Через пять минут Денисов вошел в балаган, влез с грязными ногами на кровать, сердито выкурил трубку, раскидал все свои вещи, надел нагайку и саблю и стал выходить из землянки. На вопрос Ростова, куда? он сердито и неопределенно отвечал, что есть дело.
– Суди меня там Бог и великий государь! – сказал Денисов, выходя; и Ростов услыхал, как за балаганом зашлепали по грязи ноги нескольких лошадей. Ростов не позаботился даже узнать, куда поехал Денисов. Угревшись в своем угле, он заснул и перед вечером только вышел из балагана. Денисов еще не возвращался. Вечер разгулялся; около соседней землянки два офицера с юнкером играли в свайку, с смехом засаживая редьки в рыхлую грязную землю. Ростов присоединился к ним. В середине игры офицеры увидали подъезжавшие к ним повозки: человек 15 гусар на худых лошадях следовали за ними. Повозки, конвоируемые гусарами, подъехали к коновязям, и толпа гусар окружила их.
– Ну вот Денисов всё тужил, – сказал Ростов, – вот и провиант прибыл.

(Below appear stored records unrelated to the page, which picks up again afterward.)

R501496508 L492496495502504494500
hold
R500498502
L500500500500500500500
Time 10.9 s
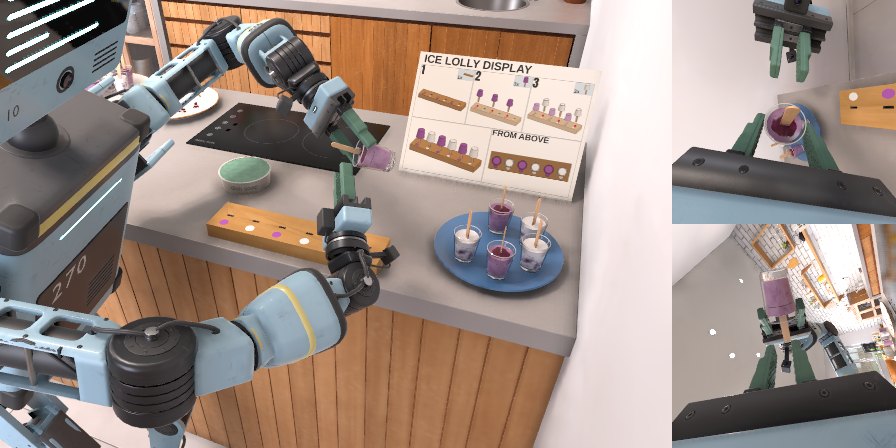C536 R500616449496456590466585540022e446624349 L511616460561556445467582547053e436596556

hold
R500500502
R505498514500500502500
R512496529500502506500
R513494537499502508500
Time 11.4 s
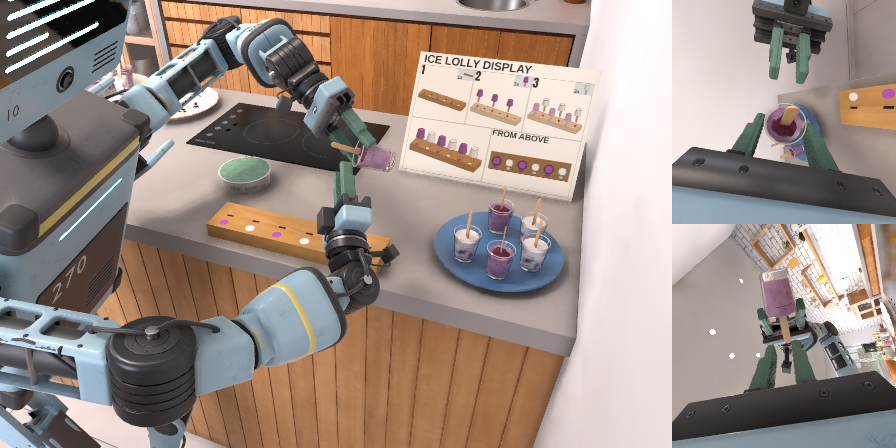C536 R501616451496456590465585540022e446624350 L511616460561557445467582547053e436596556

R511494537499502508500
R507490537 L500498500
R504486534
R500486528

– И то! – сказали офицеры. – То то радешеньки солдаты! – Немного позади гусар ехал Денисов, сопутствуемый двумя пехотными офицерами, с которыми он о чем то разговаривал. Ростов пошел к нему навстречу.
– Я вас предупреждаю, ротмистр, – говорил один из офицеров, худой, маленький ростом и видимо озлобленный.
– Ведь сказал, что не отдам, – отвечал Денисов.
– Вы будете отвечать, ротмистр, это буйство, – у своих транспорты отбивать! Наши два дня не ели.
– А мои две недели не ели, – отвечал Денисов.
– Это разбой, ответите, милостивый государь! – возвышая голос, повторил пехотный офицер.
– Да вы что ко мне пристали? А? – крикнул Денисов, вдруг разгорячась, – отвечать буду я, а не вы, а вы тут не жужжите, пока целы. Марш! – крикнул он на офицеров.
– Хорошо же! – не робея и не отъезжая, кричал маленький офицер, – разбойничать, так я вам…
– К чог'ту марш скорым шагом, пока цел. – И Денисов повернул лошадь к офицеру.
– Хорошо, хорошо, – проговорил офицер с угрозой, и, повернув лошадь, поехал прочь рысью, трясясь на седле.
– Собака на забог'е, живая собака на забог'е, – сказал Денисов ему вслед – высшую насмешку кавалериста над верховым пехотным, и, подъехав к Ростову, расхохотался.
– Отбил у пехоты, отбил силой транспорт! – сказал он. – Что ж, не с голоду же издыхать людям?
Повозки, которые подъехали к гусарам были назначены в пехотный полк, но, известившись через Лаврушку, что этот транспорт идет один, Денисов с гусарами силой отбил его. Солдатам раздали сухарей в волю, поделились даже с другими эскадронами.
На другой день, полковой командир позвал к себе Денисова и сказал ему, закрыв раскрытыми пальцами глаза: «Я на это смотрю вот так, я ничего не знаю и дела не начну; но советую съездить в штаб и там, в провиантском ведомстве уладить это дело, и, если возможно, расписаться, что получили столько то провианту; в противном случае, требованье записано на пехотный полк: дело поднимется и может кончиться дурно».